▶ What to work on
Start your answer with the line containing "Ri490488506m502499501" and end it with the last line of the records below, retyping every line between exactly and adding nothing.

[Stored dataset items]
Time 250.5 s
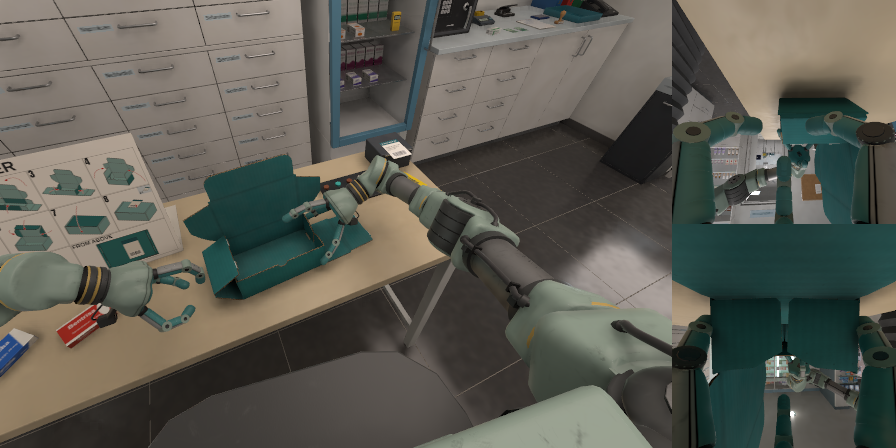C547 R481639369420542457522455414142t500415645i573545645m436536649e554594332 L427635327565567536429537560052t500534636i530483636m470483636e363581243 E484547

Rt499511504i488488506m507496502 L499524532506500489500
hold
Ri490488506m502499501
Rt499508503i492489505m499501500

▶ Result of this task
Ri490488506m502499501
Rt499508503i492489505m499501500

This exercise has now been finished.